We should learn from history. Wage and price controls have been tried before, especially in the 1970s, and they have consistently failed. Do you remember the gas lines caused by President Nixon’s price controls on gasoline?

Artificial ceilings and floors distort supply and demand, cause shortages, and drive inflation. The minimum wage is just a modern version of the same failed experiment, leading to scarcity instead of prosperity.

A zero minimum wage doesn’t mean workers earn nothing. It allows the market to set pay based on skills, productivity, and demand. Entry-level positions would still be available. Workers can gain experience and improve their economic standing. For those still facing hardship, society could offer direct, focused support instead of harmful mandates.

The Rasmussen Reports poll shows compassion. But compassion alone isn’t policy.

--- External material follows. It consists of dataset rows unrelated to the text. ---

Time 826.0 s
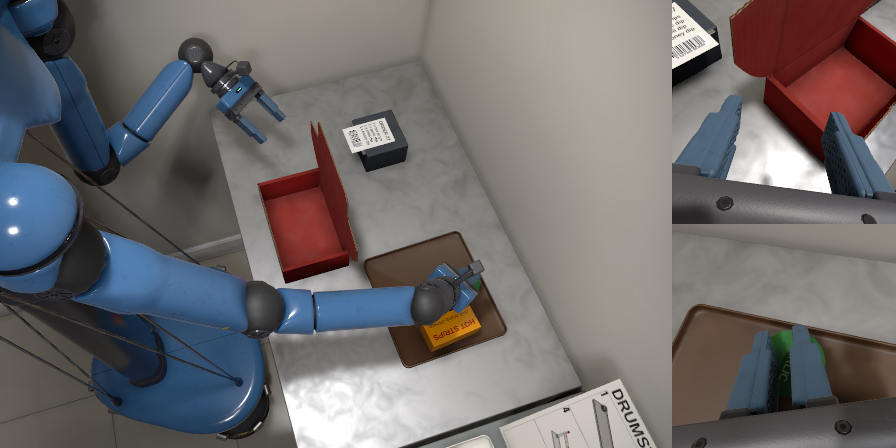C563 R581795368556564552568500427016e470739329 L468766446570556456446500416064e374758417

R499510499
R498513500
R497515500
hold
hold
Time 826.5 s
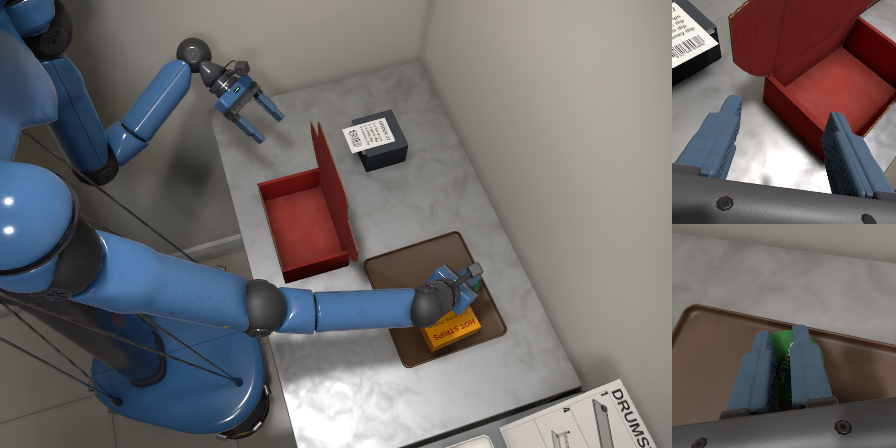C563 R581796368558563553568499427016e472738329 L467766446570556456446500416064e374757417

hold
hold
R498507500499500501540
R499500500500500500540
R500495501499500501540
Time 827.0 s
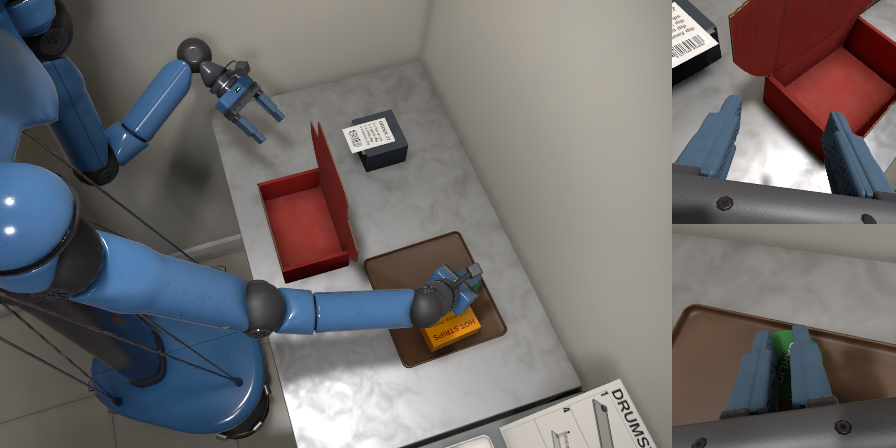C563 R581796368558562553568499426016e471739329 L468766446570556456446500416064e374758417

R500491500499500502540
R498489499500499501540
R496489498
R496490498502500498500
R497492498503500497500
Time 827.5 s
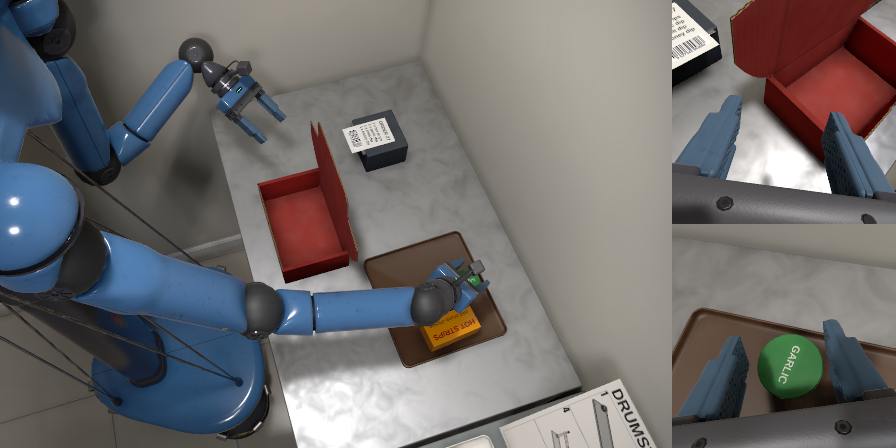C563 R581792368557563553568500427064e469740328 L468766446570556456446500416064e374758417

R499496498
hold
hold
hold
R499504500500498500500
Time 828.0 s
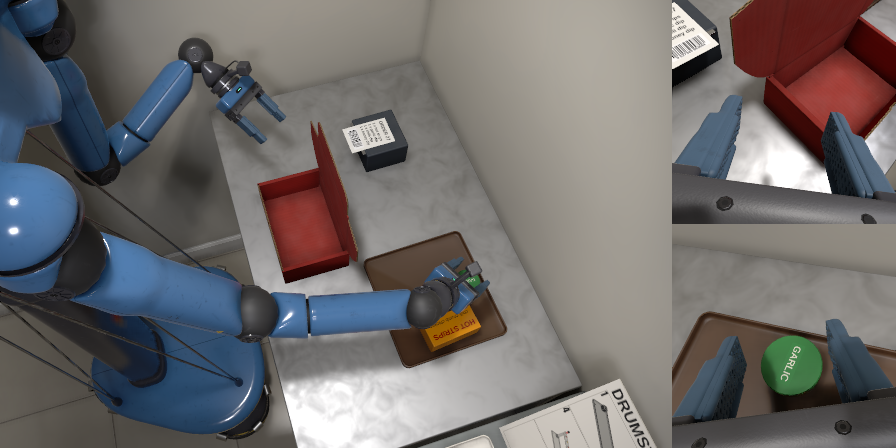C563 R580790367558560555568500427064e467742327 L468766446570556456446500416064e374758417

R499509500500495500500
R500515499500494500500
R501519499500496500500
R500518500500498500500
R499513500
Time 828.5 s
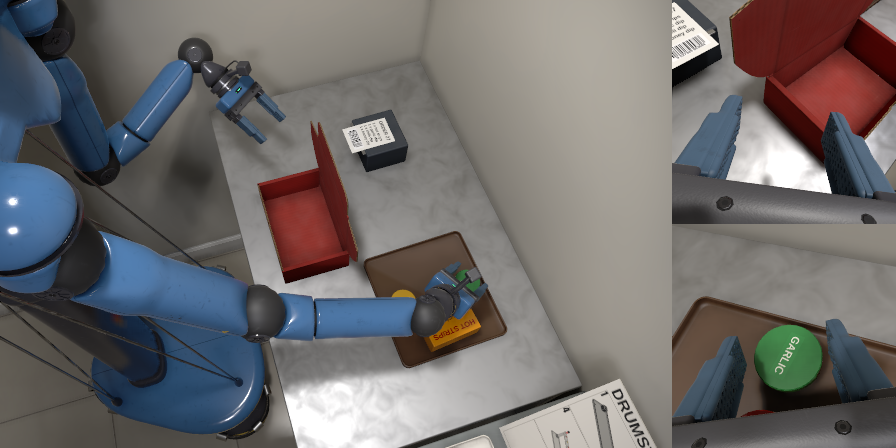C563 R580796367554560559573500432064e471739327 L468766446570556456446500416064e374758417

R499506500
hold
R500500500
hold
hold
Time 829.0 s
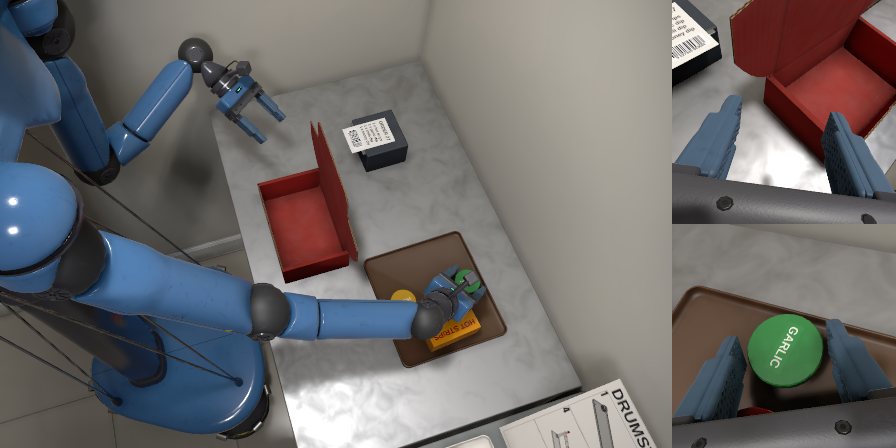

Mandated wage increases may seem generous, but they decrease opportunities and cause businesses to close. True compassion is ensuring opportunities are available from the start. Reckless government spending erodes such opportunities.

The ideal minimum wage, from an economic perspective, is zero, not because workers are valueless, but because they should have the chance to show their worth. History, economics, and real-world examples all demonstrate that wage and price controls don't work. Markets, on the other hand, do.

Brian C. Joondeph, M.D., is a physician and writer.